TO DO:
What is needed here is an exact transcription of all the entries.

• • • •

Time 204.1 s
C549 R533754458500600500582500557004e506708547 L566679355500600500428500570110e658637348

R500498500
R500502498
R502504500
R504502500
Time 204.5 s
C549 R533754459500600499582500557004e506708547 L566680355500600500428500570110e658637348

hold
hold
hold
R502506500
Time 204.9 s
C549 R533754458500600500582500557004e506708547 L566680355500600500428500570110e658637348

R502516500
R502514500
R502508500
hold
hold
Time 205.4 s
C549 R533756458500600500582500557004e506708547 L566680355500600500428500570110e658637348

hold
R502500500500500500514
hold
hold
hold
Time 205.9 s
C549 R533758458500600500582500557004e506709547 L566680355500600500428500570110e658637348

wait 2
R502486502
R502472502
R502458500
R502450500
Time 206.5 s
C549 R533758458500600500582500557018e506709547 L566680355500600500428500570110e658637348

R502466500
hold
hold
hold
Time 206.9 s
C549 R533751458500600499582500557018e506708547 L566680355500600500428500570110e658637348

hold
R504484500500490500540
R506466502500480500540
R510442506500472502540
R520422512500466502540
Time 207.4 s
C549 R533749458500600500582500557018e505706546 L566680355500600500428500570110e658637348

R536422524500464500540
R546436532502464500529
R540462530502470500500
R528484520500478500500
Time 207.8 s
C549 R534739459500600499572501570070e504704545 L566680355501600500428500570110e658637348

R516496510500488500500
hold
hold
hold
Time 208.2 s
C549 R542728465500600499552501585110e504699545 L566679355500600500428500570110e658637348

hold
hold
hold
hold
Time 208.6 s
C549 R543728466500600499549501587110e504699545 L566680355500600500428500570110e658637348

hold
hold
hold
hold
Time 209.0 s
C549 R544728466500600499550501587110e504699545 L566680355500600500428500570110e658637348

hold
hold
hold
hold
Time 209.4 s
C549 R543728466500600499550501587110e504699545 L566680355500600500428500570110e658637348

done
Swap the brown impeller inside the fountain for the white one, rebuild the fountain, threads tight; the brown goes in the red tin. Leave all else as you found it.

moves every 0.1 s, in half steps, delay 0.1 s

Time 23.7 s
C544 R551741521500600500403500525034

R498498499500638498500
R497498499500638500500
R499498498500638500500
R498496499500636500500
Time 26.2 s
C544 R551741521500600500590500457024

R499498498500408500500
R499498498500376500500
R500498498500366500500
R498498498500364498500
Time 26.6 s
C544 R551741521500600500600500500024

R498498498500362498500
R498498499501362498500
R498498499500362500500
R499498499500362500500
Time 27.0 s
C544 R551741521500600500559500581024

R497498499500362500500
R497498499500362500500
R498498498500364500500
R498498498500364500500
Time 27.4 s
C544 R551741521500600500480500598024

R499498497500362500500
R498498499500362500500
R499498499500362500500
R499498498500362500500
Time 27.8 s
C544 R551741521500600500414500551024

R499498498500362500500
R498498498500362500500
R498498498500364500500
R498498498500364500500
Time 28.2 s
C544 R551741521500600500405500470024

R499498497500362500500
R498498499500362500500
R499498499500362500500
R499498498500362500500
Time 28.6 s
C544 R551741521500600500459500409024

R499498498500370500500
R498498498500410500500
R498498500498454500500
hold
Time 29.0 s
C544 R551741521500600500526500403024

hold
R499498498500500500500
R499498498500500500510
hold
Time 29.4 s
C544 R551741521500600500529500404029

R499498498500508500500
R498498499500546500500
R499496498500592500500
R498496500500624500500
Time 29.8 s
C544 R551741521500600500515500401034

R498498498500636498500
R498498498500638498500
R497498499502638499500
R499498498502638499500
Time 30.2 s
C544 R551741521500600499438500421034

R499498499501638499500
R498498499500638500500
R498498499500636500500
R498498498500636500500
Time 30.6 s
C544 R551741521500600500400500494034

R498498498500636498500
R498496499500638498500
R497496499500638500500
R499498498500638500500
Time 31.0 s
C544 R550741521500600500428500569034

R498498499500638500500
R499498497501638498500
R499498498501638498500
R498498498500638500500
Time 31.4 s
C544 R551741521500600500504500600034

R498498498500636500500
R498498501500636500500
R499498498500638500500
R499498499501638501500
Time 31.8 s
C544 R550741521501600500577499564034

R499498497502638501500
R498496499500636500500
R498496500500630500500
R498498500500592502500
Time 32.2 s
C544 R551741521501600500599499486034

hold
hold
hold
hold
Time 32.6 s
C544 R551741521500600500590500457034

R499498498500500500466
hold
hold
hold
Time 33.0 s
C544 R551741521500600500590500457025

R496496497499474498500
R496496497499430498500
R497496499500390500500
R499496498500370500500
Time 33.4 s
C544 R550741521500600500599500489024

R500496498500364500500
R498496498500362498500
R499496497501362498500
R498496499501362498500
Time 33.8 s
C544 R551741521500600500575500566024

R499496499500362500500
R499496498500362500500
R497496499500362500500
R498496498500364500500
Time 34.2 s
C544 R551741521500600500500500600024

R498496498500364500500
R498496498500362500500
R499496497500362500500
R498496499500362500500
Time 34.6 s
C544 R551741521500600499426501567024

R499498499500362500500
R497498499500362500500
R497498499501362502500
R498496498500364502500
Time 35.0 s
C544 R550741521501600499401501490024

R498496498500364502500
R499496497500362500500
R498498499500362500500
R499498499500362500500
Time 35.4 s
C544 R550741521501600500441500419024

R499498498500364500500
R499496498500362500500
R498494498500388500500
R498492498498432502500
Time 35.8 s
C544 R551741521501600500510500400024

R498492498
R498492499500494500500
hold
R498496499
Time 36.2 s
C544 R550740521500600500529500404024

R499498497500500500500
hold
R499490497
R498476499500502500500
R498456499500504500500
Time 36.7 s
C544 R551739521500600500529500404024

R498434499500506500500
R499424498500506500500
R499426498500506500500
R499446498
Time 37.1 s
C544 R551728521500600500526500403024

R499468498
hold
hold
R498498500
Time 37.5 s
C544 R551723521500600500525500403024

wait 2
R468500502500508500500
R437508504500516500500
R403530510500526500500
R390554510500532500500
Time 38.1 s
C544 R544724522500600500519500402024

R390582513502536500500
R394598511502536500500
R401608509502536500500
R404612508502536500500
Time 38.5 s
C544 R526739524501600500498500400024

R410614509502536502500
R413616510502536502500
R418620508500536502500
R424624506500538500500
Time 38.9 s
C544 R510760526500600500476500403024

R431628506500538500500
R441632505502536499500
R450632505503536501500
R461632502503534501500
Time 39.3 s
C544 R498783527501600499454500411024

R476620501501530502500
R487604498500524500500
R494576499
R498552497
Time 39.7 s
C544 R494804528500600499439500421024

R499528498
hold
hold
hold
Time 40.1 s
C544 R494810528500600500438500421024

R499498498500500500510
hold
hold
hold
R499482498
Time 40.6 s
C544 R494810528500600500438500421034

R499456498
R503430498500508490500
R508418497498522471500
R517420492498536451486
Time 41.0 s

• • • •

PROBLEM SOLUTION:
Time 204.1 s
C549 R533754458500600500582500557004e506708547 L566679355500600500428500570110e658637348

R500498500
R500502498
R502504500
R504502500
Time 204.5 s
C549 R533754459500600499582500557004e506708547 L566680355500600500428500570110e658637348

hold
hold
hold
R502506500
Time 204.9 s
C549 R533754458500600500582500557004e506708547 L566680355500600500428500570110e658637348

R502516500
R502514500
R502508500
hold
hold
Time 205.4 s
C549 R533756458500600500582500557004e506708547 L566680355500600500428500570110e658637348

hold
R502500500500500500514
hold
hold
hold
Time 205.9 s
C549 R533758458500600500582500557004e506709547 L566680355500600500428500570110e658637348

wait 2
R502486502
R502472502
R502458500
R502450500
Time 206.5 s
C549 R533758458500600500582500557018e506709547 L566680355500600500428500570110e658637348

R502466500
hold
hold
hold
Time 206.9 s
C549 R533751458500600499582500557018e506708547 L566680355500600500428500570110e658637348

hold
R504484500500490500540
R506466502500480500540
R510442506500472502540
R520422512500466502540
Time 207.4 s
C549 R533749458500600500582500557018e505706546 L566680355500600500428500570110e658637348

R536422524500464500540
R546436532502464500529
R540462530502470500500
R528484520500478500500
Time 207.8 s
C549 R534739459500600499572501570070e504704545 L566680355501600500428500570110e658637348

R516496510500488500500
hold
hold
hold
Time 208.2 s
C549 R542728465500600499552501585110e504699545 L566679355500600500428500570110e658637348

hold
hold
hold
hold
Time 208.6 s
C549 R543728466500600499549501587110e504699545 L566680355500600500428500570110e658637348

hold
hold
hold
hold
Time 209.0 s
C549 R544728466500600499550501587110e504699545 L566680355500600500428500570110e658637348

hold
hold
hold
hold
Time 209.4 s
C549 R543728466500600499550501587110e504699545 L566680355500600500428500570110e658637348

done
Swap the brown impeller inside the fountain for the white one, rebuild the fountain, threads tight; the brown goes in the red tin. Leave all else as you found it.

moves every 0.1 s, in half steps, delay 0.1 s

Time 23.7 s
C544 R551741521500600500403500525034

R498498499500638498500
R497498499500638500500
R499498498500638500500
R498496499500636500500
Time 26.2 s
C544 R551741521500600500590500457024

R499498498500408500500
R499498498500376500500
R500498498500366500500
R498498498500364498500
Time 26.6 s
C544 R551741521500600500600500500024

R498498498500362498500
R498498499501362498500
R498498499500362500500
R499498499500362500500
Time 27.0 s
C544 R551741521500600500559500581024

R497498499500362500500
R497498499500362500500
R498498498500364500500
R498498498500364500500
Time 27.4 s
C544 R551741521500600500480500598024

R499498497500362500500
R498498499500362500500
R499498499500362500500
R499498498500362500500
Time 27.8 s
C544 R551741521500600500414500551024

R499498498500362500500
R498498498500362500500
R498498498500364500500
R498498498500364500500
Time 28.2 s
C544 R551741521500600500405500470024

R499498497500362500500
R498498499500362500500
R499498499500362500500
R499498498500362500500
Time 28.6 s
C544 R551741521500600500459500409024

R499498498500370500500
R498498498500410500500
R498498500498454500500
hold
Time 29.0 s
C544 R551741521500600500526500403024

hold
R499498498500500500500
R499498498500500500510
hold
Time 29.4 s
C544 R551741521500600500529500404029

R499498498500508500500
R498498499500546500500
R499496498500592500500
R498496500500624500500
Time 29.8 s
C544 R551741521500600500515500401034

R498498498500636498500
R498498498500638498500
R497498499502638499500
R499498498502638499500
Time 30.2 s
C544 R551741521500600499438500421034

R499498499501638499500
R498498499500638500500
R498498499500636500500
R498498498500636500500
Time 30.6 s
C544 R551741521500600500400500494034

R498498498500636498500
R498496499500638498500
R497496499500638500500
R499498498500638500500
Time 31.0 s
C544 R550741521500600500428500569034

R498498499500638500500
R499498497501638498500
R499498498501638498500
R498498498500638500500
Time 31.4 s
C544 R551741521500600500504500600034

R498498498500636500500
R498498501500636500500
R499498498500638500500
R499498499501638501500
Time 31.8 s
C544 R550741521501600500577499564034

R499498497502638501500
R498496499500636500500
R498496500500630500500
R498498500500592502500
Time 32.2 s
C544 R551741521501600500599499486034

hold
hold
hold
hold
Time 32.6 s
C544 R551741521500600500590500457034

R499498498500500500466
hold
hold
hold
Time 33.0 s
C544 R551741521500600500590500457025

R496496497499474498500
R496496497499430498500
R497496499500390500500
R499496498500370500500
Time 33.4 s
C544 R550741521500600500599500489024

R500496498500364500500
R498496498500362498500
R499496497501362498500
R498496499501362498500
Time 33.8 s
C544 R551741521500600500575500566024

R499496499500362500500
R499496498500362500500
R497496499500362500500
R498496498500364500500
Time 34.2 s
C544 R551741521500600500500500600024

R498496498500364500500
R498496498500362500500
R499496497500362500500
R498496499500362500500
Time 34.6 s
C544 R551741521500600499426501567024

R499498499500362500500
R497498499500362500500
R497498499501362502500
R498496498500364502500
Time 35.0 s
C544 R550741521501600499401501490024

R498496498500364502500
R499496497500362500500
R498498499500362500500
R499498499500362500500
Time 35.4 s
C544 R550741521501600500441500419024

R499498498500364500500
R499496498500362500500
R498494498500388500500
R498492498498432502500
Time 35.8 s
C544 R551741521501600500510500400024

R498492498
R498492499500494500500
hold
R498496499
Time 36.2 s
C544 R550740521500600500529500404024

R499498497500500500500
hold
R499490497
R498476499500502500500
R498456499500504500500
Time 36.7 s
C544 R551739521500600500529500404024

R498434499500506500500
R499424498500506500500
R499426498500506500500
R499446498
Time 37.1 s
C544 R551728521500600500526500403024

R499468498
hold
hold
R498498500
Time 37.5 s
C544 R551723521500600500525500403024

wait 2
R468500502500508500500
R437508504500516500500
R403530510500526500500
R390554510500532500500
Time 38.1 s
C544 R544724522500600500519500402024

R390582513502536500500
R394598511502536500500
R401608509502536500500
R404612508502536500500
Time 38.5 s
C544 R526739524501600500498500400024

R410614509502536502500
R413616510502536502500
R418620508500536502500
R424624506500538500500
Time 38.9 s
C544 R510760526500600500476500403024

R431628506500538500500
R441632505502536499500
R450632505503536501500
R461632502503534501500
Time 39.3 s
C544 R498783527501600499454500411024

R476620501501530502500
R487604498500524500500
R494576499
R498552497
Time 39.7 s
C544 R494804528500600499439500421024

R499528498
hold
hold
hold
Time 40.1 s
C544 R494810528500600500438500421024

R499498498500500500510
hold
hold
hold
R499482498
Time 40.6 s
C544 R494810528500600500438500421034

R499456498
R503430498500508490500
R508418497498522471500
R517420492498536451486
Time 41.0 s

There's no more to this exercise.